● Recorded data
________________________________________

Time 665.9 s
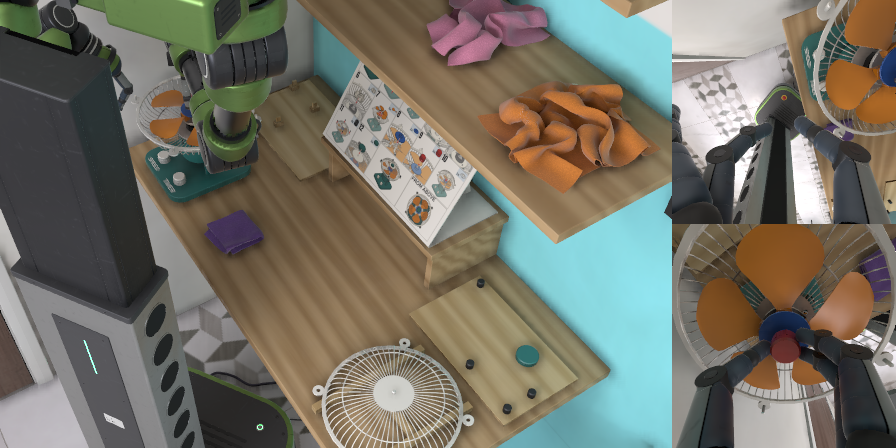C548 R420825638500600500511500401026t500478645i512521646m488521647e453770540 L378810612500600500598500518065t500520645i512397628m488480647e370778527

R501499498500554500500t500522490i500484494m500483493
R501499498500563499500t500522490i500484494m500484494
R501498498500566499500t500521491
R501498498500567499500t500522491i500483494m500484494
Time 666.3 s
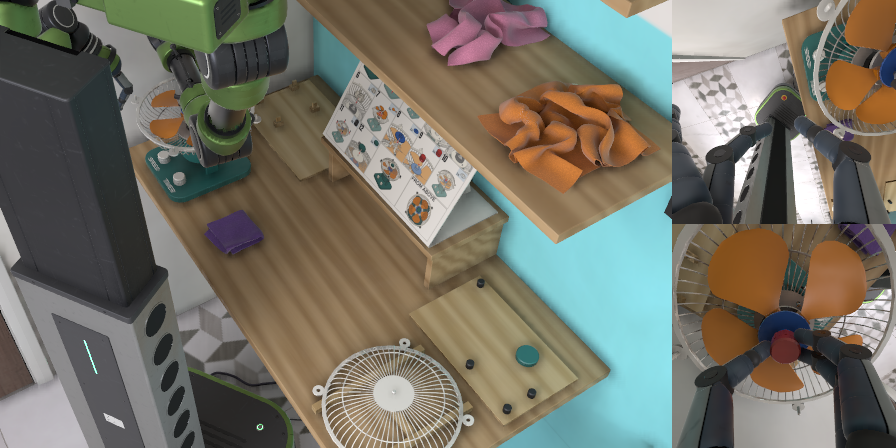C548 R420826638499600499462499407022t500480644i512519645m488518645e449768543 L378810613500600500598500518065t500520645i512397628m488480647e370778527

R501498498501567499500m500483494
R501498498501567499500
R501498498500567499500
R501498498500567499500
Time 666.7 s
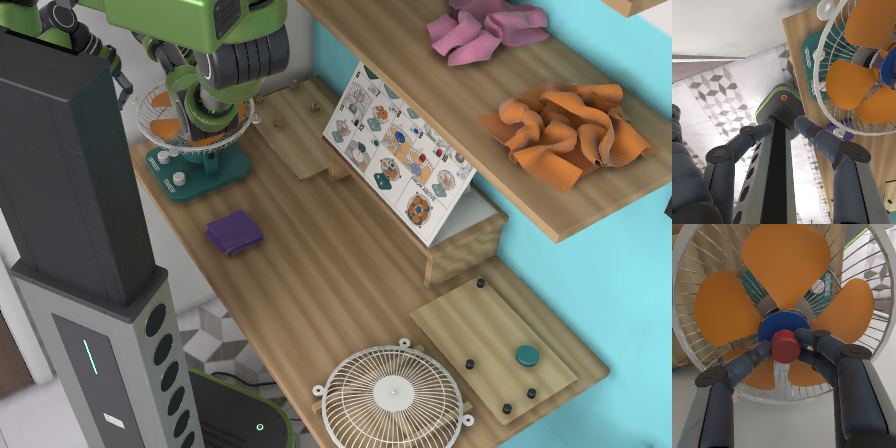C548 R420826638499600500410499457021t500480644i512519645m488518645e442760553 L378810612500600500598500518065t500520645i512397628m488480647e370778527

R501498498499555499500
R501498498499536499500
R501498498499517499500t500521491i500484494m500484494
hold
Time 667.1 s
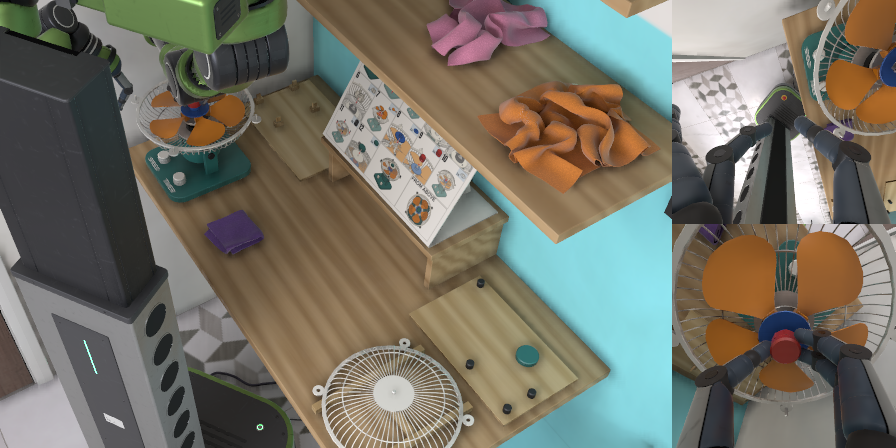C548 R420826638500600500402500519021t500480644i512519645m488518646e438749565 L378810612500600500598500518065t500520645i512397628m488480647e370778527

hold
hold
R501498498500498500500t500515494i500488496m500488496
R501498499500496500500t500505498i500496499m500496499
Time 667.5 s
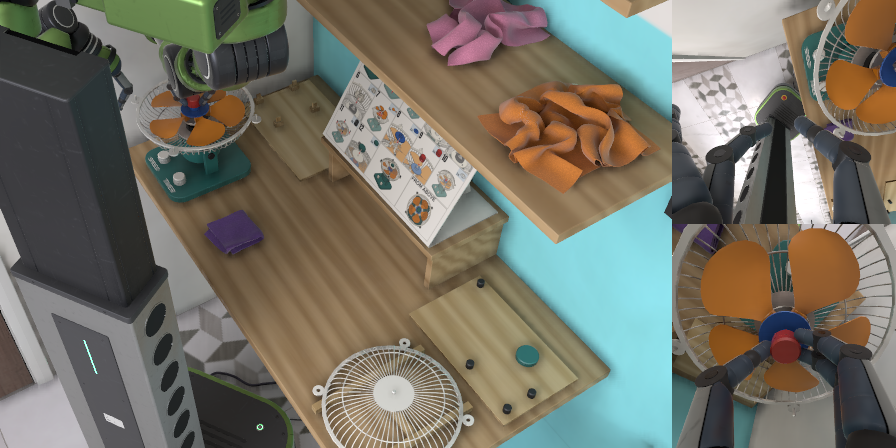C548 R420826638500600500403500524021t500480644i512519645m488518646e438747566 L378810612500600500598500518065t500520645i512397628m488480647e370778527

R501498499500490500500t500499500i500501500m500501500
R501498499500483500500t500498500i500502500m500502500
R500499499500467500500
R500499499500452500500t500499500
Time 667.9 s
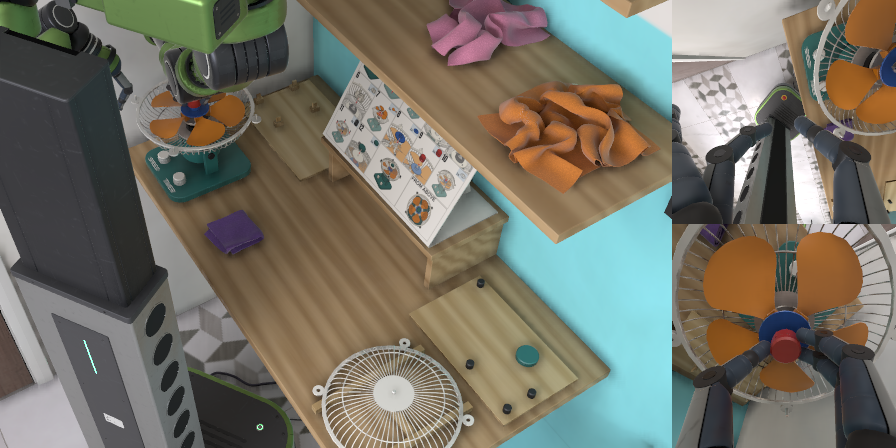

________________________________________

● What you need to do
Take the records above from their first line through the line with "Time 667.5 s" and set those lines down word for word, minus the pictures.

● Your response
Time 665.9 s
C548 R420825638500600500511500401026t500478645i512521646m488521647e453770540 L378810612500600500598500518065t500520645i512397628m488480647e370778527

R501499498500554500500t500522490i500484494m500483493
R501499498500563499500t500522490i500484494m500484494
R501498498500566499500t500521491
R501498498500567499500t500522491i500483494m500484494
Time 666.3 s
C548 R420826638499600499462499407022t500480644i512519645m488518645e449768543 L378810613500600500598500518065t500520645i512397628m488480647e370778527

R501498498501567499500m500483494
R501498498501567499500
R501498498500567499500
R501498498500567499500
Time 666.7 s
C548 R420826638499600500410499457021t500480644i512519645m488518645e442760553 L378810612500600500598500518065t500520645i512397628m488480647e370778527

R501498498499555499500
R501498498499536499500
R501498498499517499500t500521491i500484494m500484494
hold
Time 667.1 s
C548 R420826638500600500402500519021t500480644i512519645m488518646e438749565 L378810612500600500598500518065t500520645i512397628m488480647e370778527

hold
hold
R501498498500498500500t500515494i500488496m500488496
R501498499500496500500t500505498i500496499m500496499
Time 667.5 s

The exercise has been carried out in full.